Not so long ago, it seemed like Soylent was improving the inefficient daily process of "eating" a "variety" of "meals." That time could be spent coding, people! The company's shakes and bars offer a dystopian vision of nutrition and food consumption that has achieved popularity in Silicon Valley circles, despite being named after a fictional processed food product made out of human remains.
Unlike Soylent Green, though, Soylent's new snack bars give people uncontrollable diarrhea.
The bars were almost too good to be true: 12.5% of your daily nutritional requirements, vegan, low-glycemic, quality macros, full of micronutrients, destroy your GI tract, and make you poop uncontrollably. Good thing you can code on the toilet!
Customers took to a Reddit thread to share their Soylent-induced bodily function woes, including intense nausea, frequent vomiting, and bad cases of the runs.
That sounds rough. While snack bar victims continued to share in their collective misery online, the company paid attention. Soylent issued a statement on its website on October 12th to say it was pulling the bars from its store.
"It has recently come to our attention that a small number of our customers have experienced gastrointestinal issues after consuming Soylent Bars," the statement reads, which is the polite way of saying people couldn't stop throwing up and having diarrhea all over the place. "As a precautionary measure, we are halting all Soylent Bar purchases and shipments and are advising our customers to discard any remaining bars in their possession."
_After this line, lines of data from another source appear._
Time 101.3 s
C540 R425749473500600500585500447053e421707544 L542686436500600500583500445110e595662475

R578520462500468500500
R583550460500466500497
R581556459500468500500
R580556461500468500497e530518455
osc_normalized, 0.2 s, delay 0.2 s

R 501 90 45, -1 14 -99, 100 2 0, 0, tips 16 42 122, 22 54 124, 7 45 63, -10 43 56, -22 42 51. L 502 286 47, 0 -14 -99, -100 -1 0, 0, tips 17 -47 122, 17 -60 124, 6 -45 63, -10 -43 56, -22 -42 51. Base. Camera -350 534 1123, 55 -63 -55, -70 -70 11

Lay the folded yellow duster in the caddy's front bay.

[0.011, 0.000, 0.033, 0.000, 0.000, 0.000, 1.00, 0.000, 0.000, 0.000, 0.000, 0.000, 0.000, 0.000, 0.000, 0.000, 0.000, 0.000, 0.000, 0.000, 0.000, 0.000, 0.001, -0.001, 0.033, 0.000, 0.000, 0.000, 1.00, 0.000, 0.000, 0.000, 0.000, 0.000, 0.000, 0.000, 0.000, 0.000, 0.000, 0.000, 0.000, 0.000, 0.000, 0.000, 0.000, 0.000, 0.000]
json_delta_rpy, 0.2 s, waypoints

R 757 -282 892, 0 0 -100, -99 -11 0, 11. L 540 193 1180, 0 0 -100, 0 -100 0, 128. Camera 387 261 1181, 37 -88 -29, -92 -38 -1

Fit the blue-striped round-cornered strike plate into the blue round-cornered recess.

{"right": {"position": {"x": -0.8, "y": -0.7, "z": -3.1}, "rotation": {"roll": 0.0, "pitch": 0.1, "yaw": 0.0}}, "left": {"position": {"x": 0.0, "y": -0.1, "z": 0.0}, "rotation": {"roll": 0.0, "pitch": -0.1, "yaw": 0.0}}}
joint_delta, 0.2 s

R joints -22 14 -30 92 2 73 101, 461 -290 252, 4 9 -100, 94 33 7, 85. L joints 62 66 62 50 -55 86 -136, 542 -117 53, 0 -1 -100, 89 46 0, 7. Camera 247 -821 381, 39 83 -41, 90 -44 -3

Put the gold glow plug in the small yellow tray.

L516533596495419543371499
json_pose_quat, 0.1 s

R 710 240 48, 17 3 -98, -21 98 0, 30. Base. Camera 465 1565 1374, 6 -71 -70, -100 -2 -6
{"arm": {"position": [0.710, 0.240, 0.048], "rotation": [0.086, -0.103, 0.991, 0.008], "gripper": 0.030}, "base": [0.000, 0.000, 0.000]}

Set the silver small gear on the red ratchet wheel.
Just a company doing the right thing and making sure its customers... oh, just kidding. Last week, Soylent told Vice, "After these reports, we have retrieved remaining bars from our consumers and have personally consumed many of the remaining bars without adverse effects. We have also sent them for further microbiological testing and all tests have come back negative. Based on this we remain very confident in the safety of the bars." That's a pleasant image, a bunch of Soylent employees chowing down on their own bars, waiting to see if an onslaught of diarrhea comes.
At least affected customers will be getting a full refund for their unfortunate purchases. Is it enough to make up for spending the better part of their day on the toilet? That's hard to put a price on, though someone should write an algorithm that can calculate the potential efficiencies lost.